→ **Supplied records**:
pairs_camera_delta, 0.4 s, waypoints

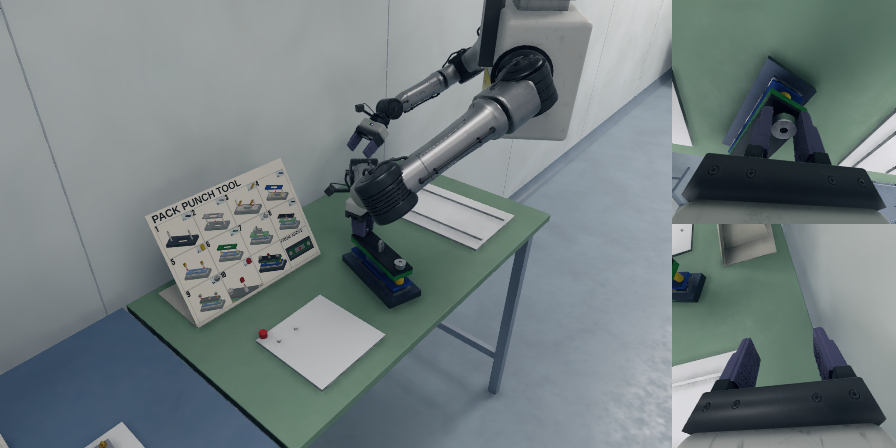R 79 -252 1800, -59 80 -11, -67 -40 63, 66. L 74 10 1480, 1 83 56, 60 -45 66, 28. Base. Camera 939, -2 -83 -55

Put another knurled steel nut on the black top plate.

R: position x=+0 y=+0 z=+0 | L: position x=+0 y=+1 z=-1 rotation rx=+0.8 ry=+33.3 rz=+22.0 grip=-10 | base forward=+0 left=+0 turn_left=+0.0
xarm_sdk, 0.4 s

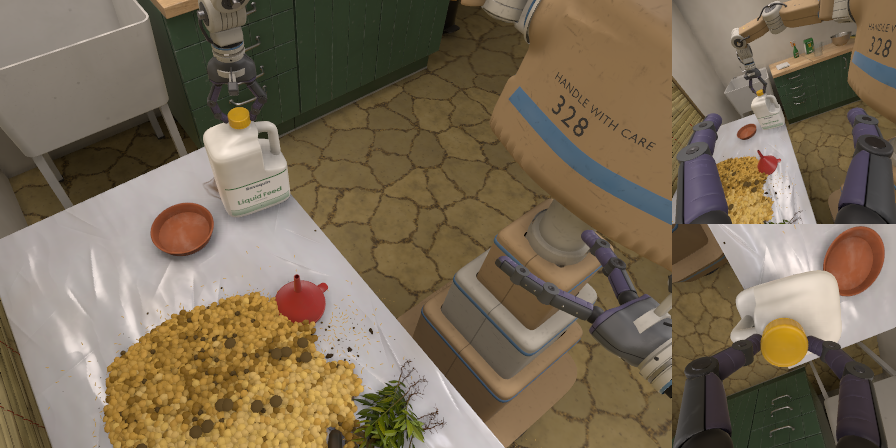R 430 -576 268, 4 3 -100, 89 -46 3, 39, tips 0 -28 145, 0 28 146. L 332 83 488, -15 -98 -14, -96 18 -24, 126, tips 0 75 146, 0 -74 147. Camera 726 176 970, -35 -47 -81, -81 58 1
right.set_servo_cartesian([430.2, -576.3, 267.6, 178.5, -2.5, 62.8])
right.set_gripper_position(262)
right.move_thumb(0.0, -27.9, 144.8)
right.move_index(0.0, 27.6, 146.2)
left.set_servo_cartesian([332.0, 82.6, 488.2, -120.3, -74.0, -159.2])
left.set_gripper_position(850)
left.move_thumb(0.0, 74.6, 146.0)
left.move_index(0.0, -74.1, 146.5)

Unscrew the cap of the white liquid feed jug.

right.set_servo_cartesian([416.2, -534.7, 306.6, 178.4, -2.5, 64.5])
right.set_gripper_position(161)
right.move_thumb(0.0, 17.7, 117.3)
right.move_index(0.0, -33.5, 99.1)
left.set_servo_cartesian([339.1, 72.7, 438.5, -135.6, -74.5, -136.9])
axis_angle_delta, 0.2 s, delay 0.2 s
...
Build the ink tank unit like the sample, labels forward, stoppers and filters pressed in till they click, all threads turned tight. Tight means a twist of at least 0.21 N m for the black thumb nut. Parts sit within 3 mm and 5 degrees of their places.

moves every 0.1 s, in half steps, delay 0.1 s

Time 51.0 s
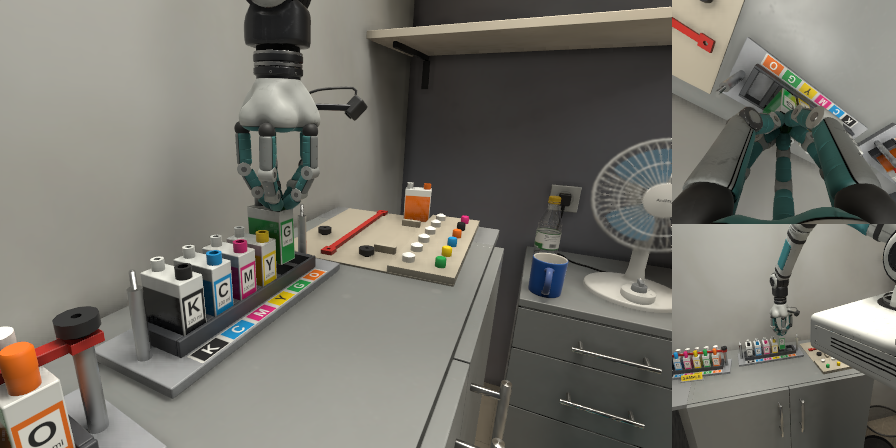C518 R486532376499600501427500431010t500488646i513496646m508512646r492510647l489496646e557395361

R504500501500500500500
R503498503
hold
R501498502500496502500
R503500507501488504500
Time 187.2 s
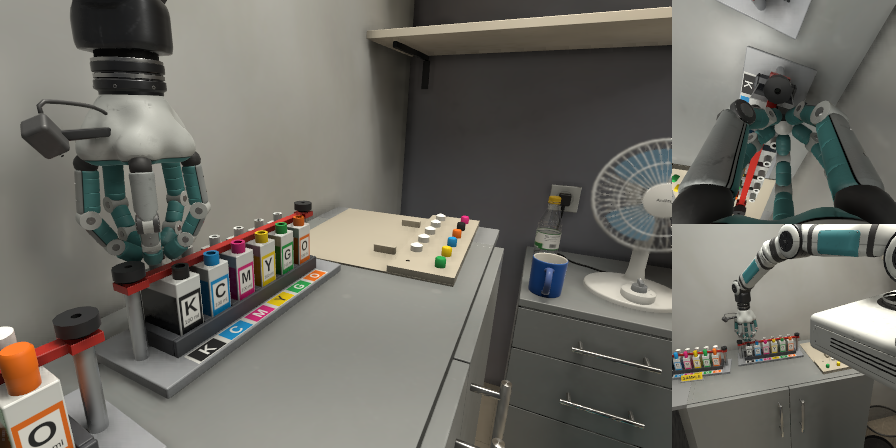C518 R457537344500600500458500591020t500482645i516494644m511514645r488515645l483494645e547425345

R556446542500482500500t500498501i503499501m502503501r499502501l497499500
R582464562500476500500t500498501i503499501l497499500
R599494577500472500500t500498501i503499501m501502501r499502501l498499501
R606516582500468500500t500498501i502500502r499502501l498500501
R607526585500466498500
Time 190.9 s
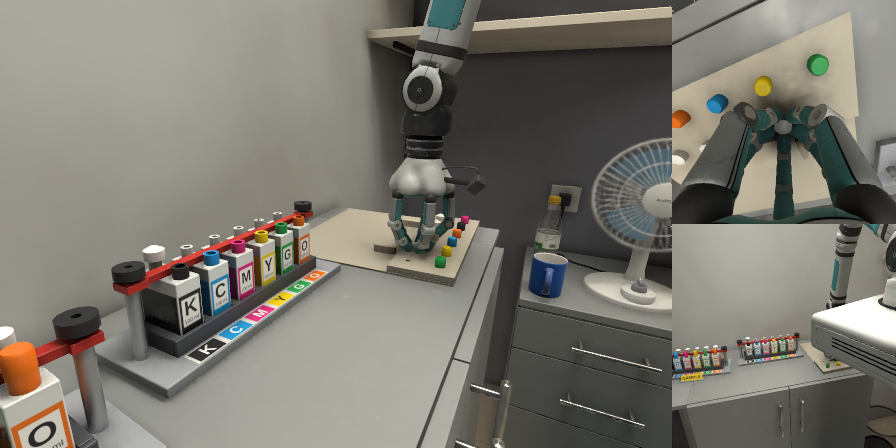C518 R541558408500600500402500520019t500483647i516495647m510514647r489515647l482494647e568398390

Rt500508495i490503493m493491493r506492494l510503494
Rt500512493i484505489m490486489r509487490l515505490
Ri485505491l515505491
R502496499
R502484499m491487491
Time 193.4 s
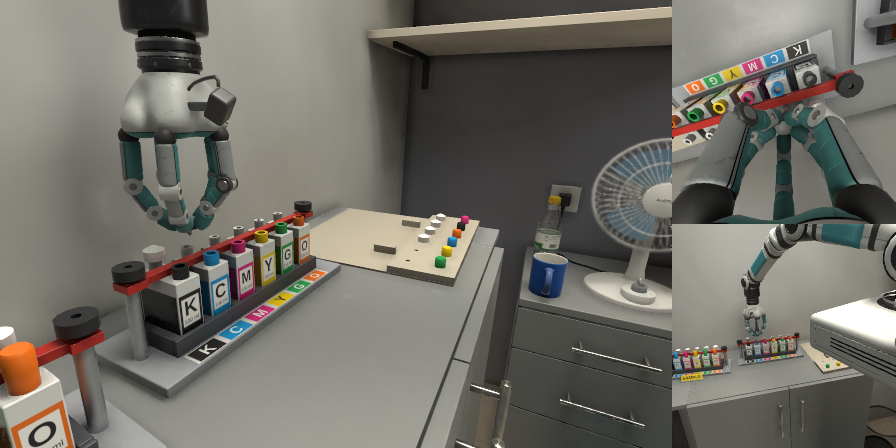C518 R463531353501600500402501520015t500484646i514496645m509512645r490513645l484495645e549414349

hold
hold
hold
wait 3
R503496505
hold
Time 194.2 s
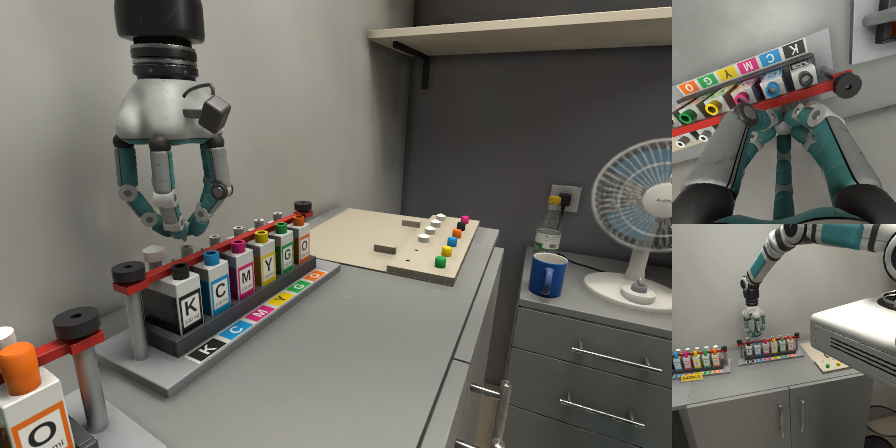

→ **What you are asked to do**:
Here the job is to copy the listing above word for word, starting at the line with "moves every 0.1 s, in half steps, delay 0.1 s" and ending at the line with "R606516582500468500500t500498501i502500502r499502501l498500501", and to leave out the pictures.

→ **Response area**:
moves every 0.1 s, in half steps, delay 0.1 s

Time 51.0 s
C518 R486532376499600501427500431010t500488646i513496646m508512646r492510647l489496646e557395361

R504500501500500500500
R503498503
hold
R501498502500496502500
R503500507501488504500
Time 187.2 s
C518 R457537344500600500458500591020t500482645i516494644m511514645r488515645l483494645e547425345

R556446542500482500500t500498501i503499501m502503501r499502501l497499500
R582464562500476500500t500498501i503499501l497499500
R599494577500472500500t500498501i503499501m501502501r499502501l498499501
R606516582500468500500t500498501i502500502r499502501l498500501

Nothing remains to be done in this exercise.